In between the ruins there was nothing - no furniture, no pots, no possessions, nothing. It would be an exaggeration to say the ruins were still smoldering, but the air had a tang of acrid smoke. Whatever happened here had not happened a very long time ago. I looked at Benoit and saw his eyes stretched wide-open behind his goggles. He was in shock.

'Let's not wait around here,' he said.

Mulolwa was one of the largest bush settlements I had seen, running alongside the track for at least a kilometer, but there was not a soul around. We hurried past as fast as we could. Finally we plunged back into the bush on the far side of the village. It felt like sanctuary.

For several hours we continued to make good time. The bush level was steadily being raised by taller and taller trees as we approached the northern edge of Katanga province and prepared to enter Maniema province. Maniema's reputation for cannibalism, which Stanley noted repeatedly in his writings, continued to the modern era. In the 1960s 13 Italian airmen from the UN were killed and eaten, their body parts smoked and made available at local markets for weeks after the slaughter.

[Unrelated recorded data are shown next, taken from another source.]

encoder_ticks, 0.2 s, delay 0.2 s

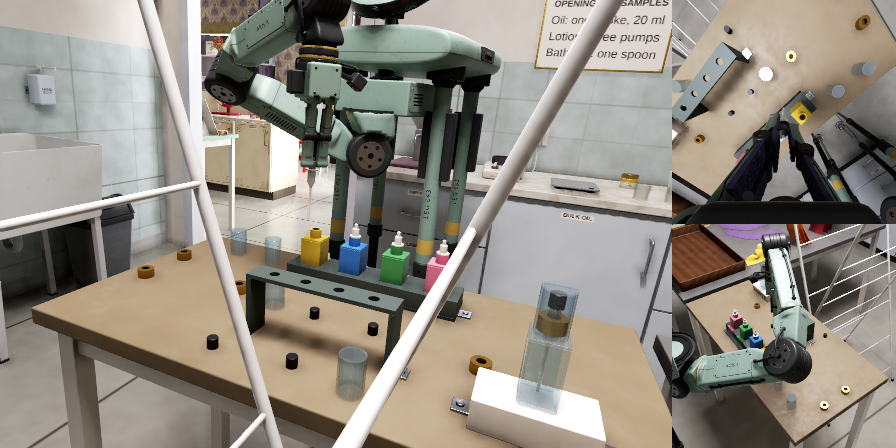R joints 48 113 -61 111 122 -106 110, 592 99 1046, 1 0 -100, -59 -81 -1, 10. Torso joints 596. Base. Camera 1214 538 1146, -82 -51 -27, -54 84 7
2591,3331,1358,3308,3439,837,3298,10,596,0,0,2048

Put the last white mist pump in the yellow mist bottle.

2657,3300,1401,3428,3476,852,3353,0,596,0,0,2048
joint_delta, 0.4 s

Yet Benoit assured me that we would be safe if we made it in one piece to Maniema.

I was watching the slowly changing forest when Odimba's bike coughed and died. Odimba was unperturbed, and started to fiddle with the guts of the bike. I heard him say something about the carburetor and the fuel line, but in essence the problem was this: the petrol sellers in Kalemie had given us dirty fuel.

Turning round, I was shocked to see that we were not alone. A man in rags was watching us, leaning heavily on an old bicycle laden with large plastic containers. He asked if I had any water. I handed over my bottle and asked him where he was heading.

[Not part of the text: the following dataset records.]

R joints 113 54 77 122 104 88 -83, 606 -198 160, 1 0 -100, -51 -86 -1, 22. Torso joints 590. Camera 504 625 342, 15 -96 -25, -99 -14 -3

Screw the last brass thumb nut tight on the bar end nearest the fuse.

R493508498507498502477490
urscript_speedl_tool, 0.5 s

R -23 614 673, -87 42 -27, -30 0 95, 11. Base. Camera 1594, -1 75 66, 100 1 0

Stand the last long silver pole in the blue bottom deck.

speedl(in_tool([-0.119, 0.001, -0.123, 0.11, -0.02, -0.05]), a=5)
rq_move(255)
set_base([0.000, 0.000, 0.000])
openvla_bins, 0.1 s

'I am walking to Kalemie. I am a palm-oil trader. My name is Muke Nguy.'

He still had well over 100km to walk. 'I have already walked 200km. It has taken me 16 days.'

He was on a 600km round trip through heavy bush in the equatorial heat, with no food and no water. His bicycle was so heavily laden with palm oil that it had long stopped functioning as a means of personal travel. It was a beast of burden, a way to haul goods through the jungle. The only things on the bike I could see that were not tradable were a battered silver pump, a roll of woven-grass matting and a coil of ivy.

'I drink when the path crosses streams, and at night I eat what I can find in the bush. I have my mat to sleep on, but sometimes the insects eat me at night. If I get sick, I have no medicine.'

I asked him what the loop of ivy was for. 'That is from a rubber tree. If I have a flat, I break the ivy and a glue comes out that will mend the puncture. It is the repair kit of the forest.' For the first time his gaunt face softened to a smile. 'I carry 80, maybe 100 liters of oil. Maybe I can make $10 or $15 profit when I get to Kalemie. So I spend my money there on things we do not have at home, like salt or lakefish. When I get home, I sell some of the salt for another $10 or $15 profit.'

All this effort for $30 and a fish supper. I was stunned.

Muke was one of many bicycle hauliers I saw. Some carried palm oil, a few meat - antelope or monkey - and there was even one with 30 African grey parrots in homemade cages. The haulier proudly said he was going to make the perilous journey from eastern Congo to Zanzibar, more than 1,000km to the east, where he might get $50 a bird from tourists. It echoed the slave era, when Stanley saw Arab slavers in this region driving chain gangs of prisoners for the same long march to Zanzibar to be sold.